Here, the inverse is derived by swapping the diagonal elements (\(a\) with \(d\)), changing the signs of the off-diagonal elements (\(b\) and \(c\)), and dividing by the determinant \(ad-bc\). It's crucial to remember that the determinant must not be zero, as dividing by zero is undefined. In the given problem, the determinant was -4, which allowed us to compute the inverse.

Determinant of a Matrix

The determinant of a matrix is a special number that can be calculated from its elements. For a 2x2 matrix \(A = \begin{bmatrix} a & b \ c & d \end{bmatrix}\), the determinant is found using

• \(det(A) = ad - bc\)

The determinant provides essential information about the matrix. Specifically, it tells us if a matrix is invertible. If the determinant is zero, the matrix doesn't have an inverse. In our problem, we calculated the determinant of \(A = \begin{bmatrix} 2 & 2 \ 3 & 1 \end{bmatrix}\) as \(-4\). Since \(-4\) is not zero, \(A\) has an inverse.

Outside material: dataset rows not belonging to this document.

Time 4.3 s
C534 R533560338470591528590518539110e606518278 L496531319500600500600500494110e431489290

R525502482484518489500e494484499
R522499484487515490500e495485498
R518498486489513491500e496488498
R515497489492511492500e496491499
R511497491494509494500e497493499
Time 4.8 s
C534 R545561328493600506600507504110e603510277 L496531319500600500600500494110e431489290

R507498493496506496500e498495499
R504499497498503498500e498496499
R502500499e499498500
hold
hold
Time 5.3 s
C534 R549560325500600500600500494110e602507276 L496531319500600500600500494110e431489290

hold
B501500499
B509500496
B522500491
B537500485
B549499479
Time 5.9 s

Understanding the role of the determinant can also help you delve deeper into the matrix's properties, like its scaling factor. In geometry, it can indicate the area or volume distortion caused by the transformation represented by the matrix.

Identity Matrix

An identity matrix is a special type of square matrix. It acts like 1 does in multiplication for real numbers. The identity matrix is denoted as \(I\) and has 1s on the diagonal and 0s elsewhere. For a 2x2 identity matrix, it looks like this:

• \(I_2 = \begin{bmatrix} 1 & 0 \ 0 & 1 \end{bmatrix}\)

The identity matrix has unique properties:

• Multiplying any matrix \(A\) by the identity matrix of compatible size (\(I\)) results in matrix \(A\). That means \(AI = A\) and \(IA = A\).
• It is a neutral element for matrix multiplication.

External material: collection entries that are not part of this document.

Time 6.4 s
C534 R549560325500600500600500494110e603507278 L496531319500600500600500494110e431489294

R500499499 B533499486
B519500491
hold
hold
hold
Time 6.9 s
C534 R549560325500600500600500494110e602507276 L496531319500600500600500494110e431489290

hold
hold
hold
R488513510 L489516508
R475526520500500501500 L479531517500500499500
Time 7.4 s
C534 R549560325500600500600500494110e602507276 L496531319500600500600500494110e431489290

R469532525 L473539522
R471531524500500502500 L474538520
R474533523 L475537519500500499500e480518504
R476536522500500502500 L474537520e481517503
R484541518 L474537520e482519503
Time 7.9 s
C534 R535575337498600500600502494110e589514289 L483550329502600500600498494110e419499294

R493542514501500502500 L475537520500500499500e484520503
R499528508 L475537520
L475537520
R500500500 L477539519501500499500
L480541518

In our exercise, we set \(B\) as the identity matrix \(I_2\). When calculating \(X = A^{-1}B\), having \(B = I_2\) simplifies the multiplication because multiplying by the identity matrix does not change \(A^{-1}\). Hence, \(X = A^{-1}\). This functionality makes the identity matrix very useful in solving matrix equations.